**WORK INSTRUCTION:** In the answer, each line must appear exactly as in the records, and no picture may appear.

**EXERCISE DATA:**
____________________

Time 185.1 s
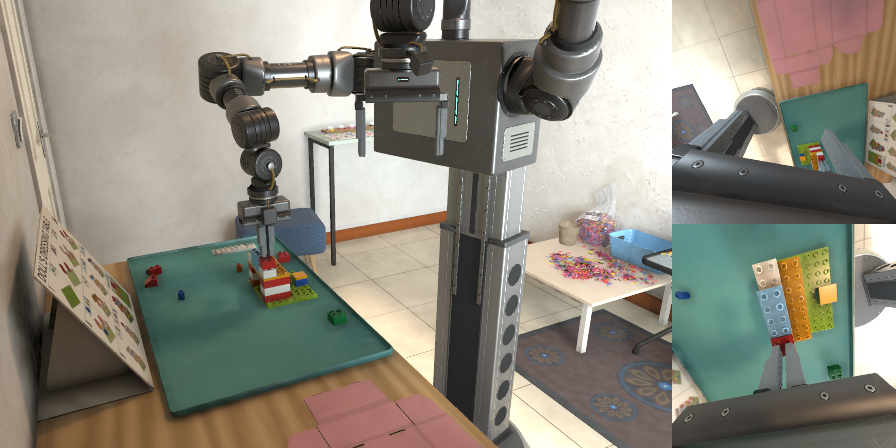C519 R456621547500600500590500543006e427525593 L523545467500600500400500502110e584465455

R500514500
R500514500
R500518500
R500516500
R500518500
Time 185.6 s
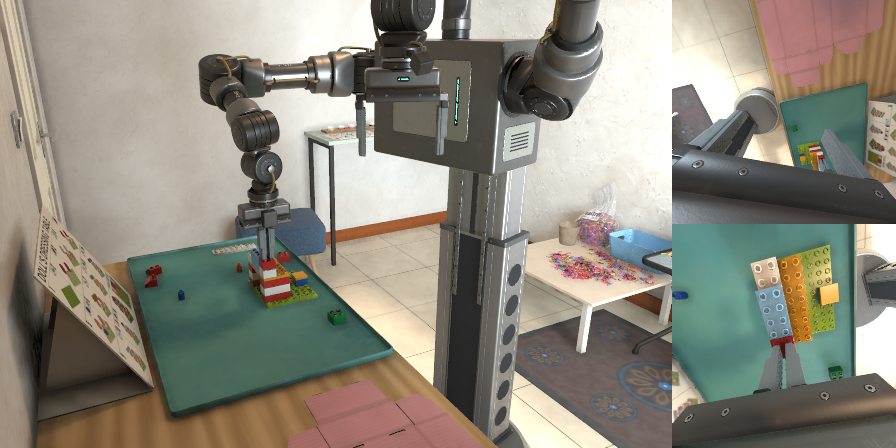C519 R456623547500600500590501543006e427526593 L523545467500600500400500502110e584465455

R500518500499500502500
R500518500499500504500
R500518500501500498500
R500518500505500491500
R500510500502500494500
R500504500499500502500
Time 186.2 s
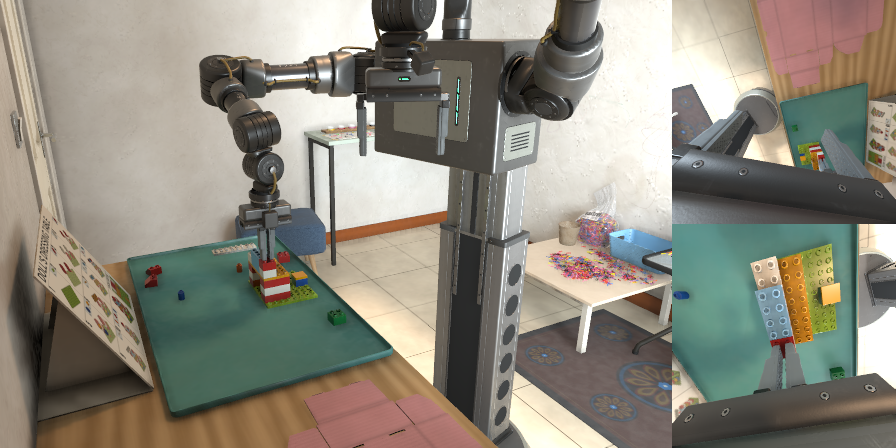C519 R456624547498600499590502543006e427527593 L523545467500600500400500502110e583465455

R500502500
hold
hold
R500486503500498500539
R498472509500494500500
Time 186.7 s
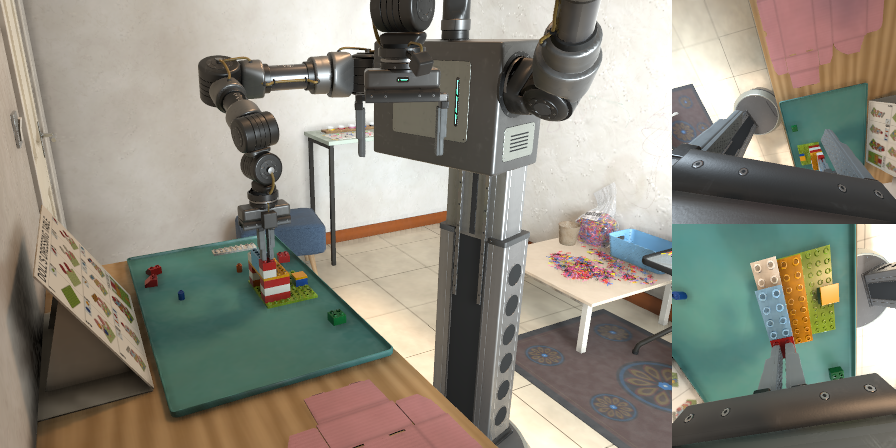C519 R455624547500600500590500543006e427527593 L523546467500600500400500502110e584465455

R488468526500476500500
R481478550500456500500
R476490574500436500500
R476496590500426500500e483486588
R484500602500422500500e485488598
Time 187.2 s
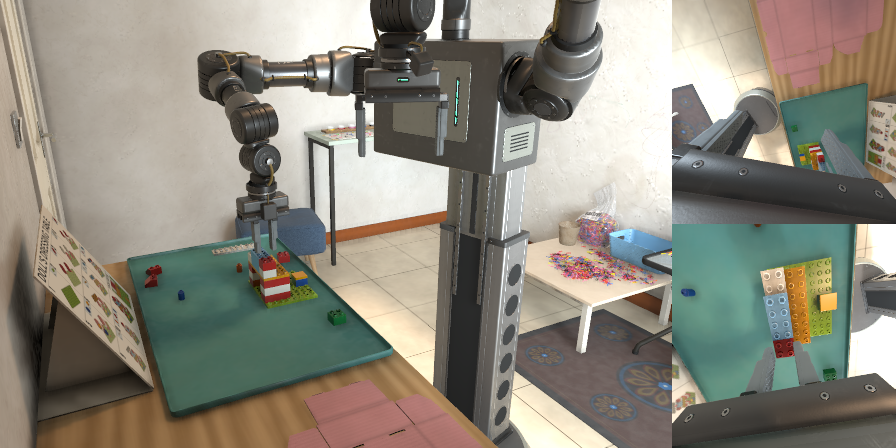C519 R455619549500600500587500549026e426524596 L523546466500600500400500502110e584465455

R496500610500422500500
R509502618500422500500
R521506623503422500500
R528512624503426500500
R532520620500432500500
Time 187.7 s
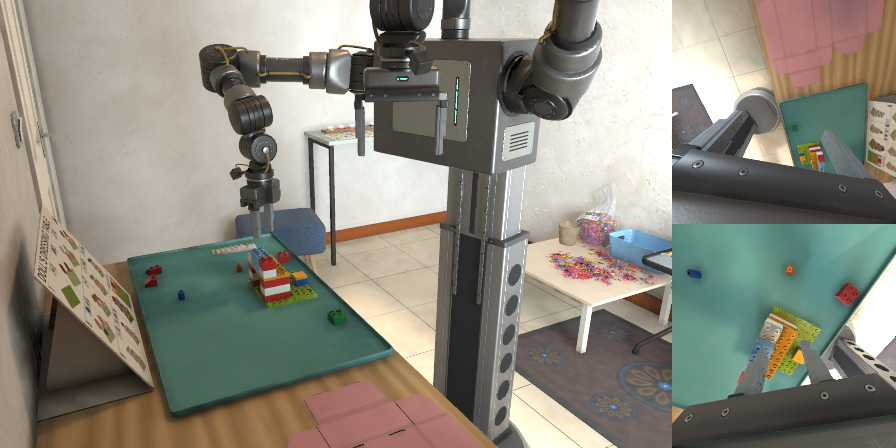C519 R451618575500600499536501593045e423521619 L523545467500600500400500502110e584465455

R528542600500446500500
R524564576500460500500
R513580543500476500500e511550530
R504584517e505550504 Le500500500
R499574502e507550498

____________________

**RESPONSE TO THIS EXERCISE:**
Time 185.1 s
C519 R456621547500600500590500543006e427525593 L523545467500600500400500502110e584465455

R500514500
R500514500
R500518500
R500516500
R500518500
Time 185.6 s
C519 R456623547500600500590501543006e427526593 L523545467500600500400500502110e584465455

R500518500499500502500
R500518500499500504500
R500518500501500498500
R500518500505500491500
R500510500502500494500
R500504500499500502500
Time 186.2 s
C519 R456624547498600499590502543006e427527593 L523545467500600500400500502110e583465455

R500502500
hold
hold
R500486503500498500539
R498472509500494500500
Time 186.7 s
C519 R455624547500600500590500543006e427527593 L523546467500600500400500502110e584465455

R488468526500476500500
R481478550500456500500
R476490574500436500500
R476496590500426500500e483486588
R484500602500422500500e485488598
Time 187.2 s
C519 R455619549500600500587500549026e426524596 L523546466500600500400500502110e584465455

R496500610500422500500
R509502618500422500500
R521506623503422500500
R528512624503426500500
R532520620500432500500
Time 187.7 s
C519 R451618575500600499536501593045e423521619 L523545467500600500400500502110e584465455

R528542600500446500500
R524564576500460500500
R513580543500476500500e511550530
R504584517e505550504 Le500500500
R499574502e507550498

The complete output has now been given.